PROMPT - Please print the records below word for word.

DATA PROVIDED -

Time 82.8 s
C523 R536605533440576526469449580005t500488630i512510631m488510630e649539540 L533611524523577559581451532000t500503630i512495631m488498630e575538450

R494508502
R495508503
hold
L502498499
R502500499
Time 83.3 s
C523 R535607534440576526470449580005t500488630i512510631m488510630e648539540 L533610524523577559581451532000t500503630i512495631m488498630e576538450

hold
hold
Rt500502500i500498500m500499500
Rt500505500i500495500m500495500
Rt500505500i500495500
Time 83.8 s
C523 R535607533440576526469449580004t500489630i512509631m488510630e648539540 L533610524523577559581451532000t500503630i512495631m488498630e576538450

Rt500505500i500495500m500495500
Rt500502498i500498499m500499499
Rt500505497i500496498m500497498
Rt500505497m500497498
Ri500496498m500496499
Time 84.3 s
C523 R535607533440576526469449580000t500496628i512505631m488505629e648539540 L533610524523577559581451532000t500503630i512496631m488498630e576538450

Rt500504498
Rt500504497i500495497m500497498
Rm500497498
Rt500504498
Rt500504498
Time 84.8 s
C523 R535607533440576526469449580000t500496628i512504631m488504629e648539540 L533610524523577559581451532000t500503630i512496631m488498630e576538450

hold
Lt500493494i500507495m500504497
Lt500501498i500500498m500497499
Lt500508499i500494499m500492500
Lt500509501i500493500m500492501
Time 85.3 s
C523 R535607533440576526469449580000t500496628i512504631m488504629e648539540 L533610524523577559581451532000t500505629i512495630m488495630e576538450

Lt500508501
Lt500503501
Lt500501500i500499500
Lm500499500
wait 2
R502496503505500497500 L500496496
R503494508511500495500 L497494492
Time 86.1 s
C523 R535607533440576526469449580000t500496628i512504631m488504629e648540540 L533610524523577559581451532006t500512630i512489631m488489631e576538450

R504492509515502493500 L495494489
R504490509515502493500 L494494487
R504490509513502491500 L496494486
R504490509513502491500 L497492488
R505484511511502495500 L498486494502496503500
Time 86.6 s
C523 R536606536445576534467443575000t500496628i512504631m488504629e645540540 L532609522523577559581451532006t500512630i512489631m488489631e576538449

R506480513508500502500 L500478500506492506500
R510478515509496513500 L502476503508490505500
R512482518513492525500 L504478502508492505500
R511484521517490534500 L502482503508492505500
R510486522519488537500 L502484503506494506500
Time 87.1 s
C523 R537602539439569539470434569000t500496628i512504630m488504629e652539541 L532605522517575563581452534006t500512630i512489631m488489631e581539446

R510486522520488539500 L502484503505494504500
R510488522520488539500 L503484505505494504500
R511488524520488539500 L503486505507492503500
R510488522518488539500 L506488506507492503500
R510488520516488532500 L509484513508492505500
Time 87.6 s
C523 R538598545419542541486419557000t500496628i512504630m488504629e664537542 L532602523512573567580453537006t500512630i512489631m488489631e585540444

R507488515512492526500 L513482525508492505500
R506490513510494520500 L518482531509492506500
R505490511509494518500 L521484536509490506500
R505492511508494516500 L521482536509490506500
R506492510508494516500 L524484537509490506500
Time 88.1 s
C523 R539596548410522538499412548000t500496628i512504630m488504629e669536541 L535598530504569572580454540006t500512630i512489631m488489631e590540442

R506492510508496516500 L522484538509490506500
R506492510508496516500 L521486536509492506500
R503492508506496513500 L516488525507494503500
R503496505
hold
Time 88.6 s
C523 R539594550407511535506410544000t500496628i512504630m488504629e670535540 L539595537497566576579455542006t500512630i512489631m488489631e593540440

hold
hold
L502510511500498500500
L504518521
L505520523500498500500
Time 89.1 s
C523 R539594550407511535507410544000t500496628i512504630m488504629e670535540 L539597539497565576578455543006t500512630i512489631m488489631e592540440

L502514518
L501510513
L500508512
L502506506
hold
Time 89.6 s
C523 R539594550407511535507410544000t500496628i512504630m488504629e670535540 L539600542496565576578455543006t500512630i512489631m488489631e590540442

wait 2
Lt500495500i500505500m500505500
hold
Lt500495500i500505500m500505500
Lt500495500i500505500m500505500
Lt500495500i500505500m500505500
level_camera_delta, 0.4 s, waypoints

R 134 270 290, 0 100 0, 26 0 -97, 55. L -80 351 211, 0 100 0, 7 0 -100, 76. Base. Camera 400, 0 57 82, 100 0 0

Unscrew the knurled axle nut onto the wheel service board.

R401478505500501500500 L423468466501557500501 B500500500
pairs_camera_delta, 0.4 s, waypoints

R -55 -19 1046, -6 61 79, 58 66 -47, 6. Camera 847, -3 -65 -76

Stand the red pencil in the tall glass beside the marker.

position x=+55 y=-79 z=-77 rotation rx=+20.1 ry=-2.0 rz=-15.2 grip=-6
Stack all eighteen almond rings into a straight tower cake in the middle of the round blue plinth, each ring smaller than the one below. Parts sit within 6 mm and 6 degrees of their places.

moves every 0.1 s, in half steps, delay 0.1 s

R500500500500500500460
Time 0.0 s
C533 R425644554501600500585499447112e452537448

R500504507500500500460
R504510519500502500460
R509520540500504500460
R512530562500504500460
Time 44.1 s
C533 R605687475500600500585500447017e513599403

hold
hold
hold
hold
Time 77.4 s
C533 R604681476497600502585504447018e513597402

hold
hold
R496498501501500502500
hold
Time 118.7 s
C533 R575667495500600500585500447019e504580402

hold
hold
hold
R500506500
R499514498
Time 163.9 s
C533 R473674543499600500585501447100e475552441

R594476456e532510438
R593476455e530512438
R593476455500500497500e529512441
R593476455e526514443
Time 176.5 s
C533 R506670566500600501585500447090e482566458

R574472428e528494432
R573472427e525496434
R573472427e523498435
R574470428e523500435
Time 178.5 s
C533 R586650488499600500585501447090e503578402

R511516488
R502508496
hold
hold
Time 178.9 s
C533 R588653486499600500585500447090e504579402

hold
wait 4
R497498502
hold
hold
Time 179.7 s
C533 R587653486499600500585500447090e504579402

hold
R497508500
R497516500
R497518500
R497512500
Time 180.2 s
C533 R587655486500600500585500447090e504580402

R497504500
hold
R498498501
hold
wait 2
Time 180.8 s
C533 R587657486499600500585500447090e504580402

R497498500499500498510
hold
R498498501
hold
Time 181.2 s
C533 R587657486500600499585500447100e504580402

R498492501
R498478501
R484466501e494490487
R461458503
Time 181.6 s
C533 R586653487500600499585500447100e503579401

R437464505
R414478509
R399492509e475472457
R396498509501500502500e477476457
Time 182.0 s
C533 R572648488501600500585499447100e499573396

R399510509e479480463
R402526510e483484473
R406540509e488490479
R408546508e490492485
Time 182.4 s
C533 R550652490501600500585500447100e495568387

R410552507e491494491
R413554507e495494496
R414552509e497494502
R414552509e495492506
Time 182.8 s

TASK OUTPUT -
Time 82.8 s
C523 R536605533440576526469449580005t500488630i512510631m488510630e649539540 L533611524523577559581451532000t500503630i512495631m488498630e575538450

R494508502
R495508503
hold
L502498499
R502500499
Time 83.3 s
C523 R535607534440576526470449580005t500488630i512510631m488510630e648539540 L533610524523577559581451532000t500503630i512495631m488498630e576538450

hold
hold
Rt500502500i500498500m500499500
Rt500505500i500495500m500495500
Rt500505500i500495500
Time 83.8 s
C523 R535607533440576526469449580004t500489630i512509631m488510630e648539540 L533610524523577559581451532000t500503630i512495631m488498630e576538450

Rt500505500i500495500m500495500
Rt500502498i500498499m500499499
Rt500505497i500496498m500497498
Rt500505497m500497498
Ri500496498m500496499
Time 84.3 s
C523 R535607533440576526469449580000t500496628i512505631m488505629e648539540 L533610524523577559581451532000t500503630i512496631m488498630e576538450

Rt500504498
Rt500504497i500495497m500497498
Rm500497498
Rt500504498
Rt500504498
Time 84.8 s
C523 R535607533440576526469449580000t500496628i512504631m488504629e648539540 L533610524523577559581451532000t500503630i512496631m488498630e576538450

hold
Lt500493494i500507495m500504497
Lt500501498i500500498m500497499
Lt500508499i500494499m500492500
Lt500509501i500493500m500492501
Time 85.3 s
C523 R535607533440576526469449580000t500496628i512504631m488504629e648539540 L533610524523577559581451532000t500505629i512495630m488495630e576538450

Lt500508501
Lt500503501
Lt500501500i500499500
Lm500499500
wait 2
R502496503505500497500 L500496496
R503494508511500495500 L497494492
Time 86.1 s
C523 R535607533440576526469449580000t500496628i512504631m488504629e648540540 L533610524523577559581451532006t500512630i512489631m488489631e576538450

R504492509515502493500 L495494489
R504490509515502493500 L494494487
R504490509513502491500 L496494486
R504490509513502491500 L497492488
R505484511511502495500 L498486494502496503500
Time 86.6 s
C523 R536606536445576534467443575000t500496628i512504631m488504629e645540540 L532609522523577559581451532006t500512630i512489631m488489631e576538449

R506480513508500502500 L500478500506492506500
R510478515509496513500 L502476503508490505500
R512482518513492525500 L504478502508492505500
R511484521517490534500 L502482503508492505500
R510486522519488537500 L502484503506494506500
Time 87.1 s
C523 R537602539439569539470434569000t500496628i512504630m488504629e652539541 L532605522517575563581452534006t500512630i512489631m488489631e581539446

R510486522520488539500 L502484503505494504500
R510488522520488539500 L503484505505494504500
R511488524520488539500 L503486505507492503500
R510488522518488539500 L506488506507492503500
R510488520516488532500 L509484513508492505500
Time 87.6 s
C523 R538598545419542541486419557000t500496628i512504630m488504629e664537542 L532602523512573567580453537006t500512630i512489631m488489631e585540444

R507488515512492526500 L513482525508492505500
R506490513510494520500 L518482531509492506500
R505490511509494518500 L521484536509490506500
R505492511508494516500 L521482536509490506500
R506492510508494516500 L524484537509490506500
Time 88.1 s
C523 R539596548410522538499412548000t500496628i512504630m488504629e669536541 L535598530504569572580454540006t500512630i512489631m488489631e590540442

R506492510508496516500 L522484538509490506500
R506492510508496516500 L521486536509492506500
R503492508506496513500 L516488525507494503500
R503496505
hold
Time 88.6 s
C523 R539594550407511535506410544000t500496628i512504630m488504629e670535540 L539595537497566576579455542006t500512630i512489631m488489631e593540440

hold
hold
L502510511500498500500
L504518521
L505520523500498500500
Time 89.1 s
C523 R539594550407511535507410544000t500496628i512504630m488504629e670535540 L539597539497565576578455543006t500512630i512489631m488489631e592540440

L502514518
L501510513
L500508512
L502506506
hold
Time 89.6 s
C523 R539594550407511535507410544000t500496628i512504630m488504629e670535540 L539600542496565576578455543006t500512630i512489631m488489631e590540442

wait 2
Lt500495500i500505500m500505500
hold
Lt500495500i500505500m500505500
Lt500495500i500505500m500505500
Lt500495500i500505500m500505500
level_camera_delta, 0.4 s, waypoints

R 134 270 290, 0 100 0, 26 0 -97, 55. L -80 351 211, 0 100 0, 7 0 -100, 76. Base. Camera 400, 0 57 82, 100 0 0

Unscrew the knurled axle nut onto the wheel service board.

R401478505500501500500 L423468466501557500501 B500500500
pairs_camera_delta, 0.4 s, waypoints

R -55 -19 1046, -6 61 79, 58 66 -47, 6. Camera 847, -3 -65 -76

Stand the red pencil in the tall glass beside the marker.

position x=+55 y=-79 z=-77 rotation rx=+20.1 ry=-2.0 rz=-15.2 grip=-6
Stack all eighteen almond rings into a straight tower cake in the middle of the round blue plinth, each ring smaller than the one below. Parts sit within 6 mm and 6 degrees of their places.

moves every 0.1 s, in half steps, delay 0.1 s

R500500500500500500460
Time 0.0 s
C533 R425644554501600500585499447112e452537448

R500504507500500500460
R504510519500502500460
R509520540500504500460
R512530562500504500460
Time 44.1 s
C533 R605687475500600500585500447017e513599403

hold
hold
hold
hold
Time 77.4 s
C533 R604681476497600502585504447018e513597402

hold
hold
R496498501501500502500
hold
Time 118.7 s
C533 R575667495500600500585500447019e504580402

hold
hold
hold
R500506500
R499514498
Time 163.9 s
C533 R473674543499600500585501447100e475552441

R594476456e532510438
R593476455e530512438
R593476455500500497500e529512441
R593476455e526514443
Time 176.5 s
C533 R506670566500600501585500447090e482566458

R574472428e528494432
R573472427e525496434
R573472427e523498435
R574470428e523500435
Time 178.5 s
C533 R586650488499600500585501447090e503578402

R511516488
R502508496
hold
hold
Time 178.9 s
C533 R588653486499600500585500447090e504579402

hold
wait 4
R497498502
hold
hold
Time 179.7 s
C533 R587653486499600500585500447090e504579402

hold
R497508500
R497516500
R497518500
R497512500
Time 180.2 s
C533 R587655486500600500585500447090e504580402

R497504500
hold
R498498501
hold
wait 2
Time 180.8 s
C533 R587657486499600500585500447090e504580402

R497498500499500498510
hold
R498498501
hold
Time 181.2 s
C533 R587657486500600499585500447100e504580402

R498492501
R498478501
R484466501e494490487
R461458503
Time 181.6 s
C533 R586653487500600499585500447100e503579401

R437464505
R414478509
R399492509e475472457
R396498509501500502500e477476457
Time 182.0 s
C533 R572648488501600500585499447100e499573396

R399510509e479480463
R402526510e483484473
R406540509e488490479
R408546508e490492485
Time 182.4 s
C533 R550652490501600500585500447100e495568387

R410552507e491494491
R413554507e495494496
R414552509e497494502
R414552509e495492506
Time 182.8 s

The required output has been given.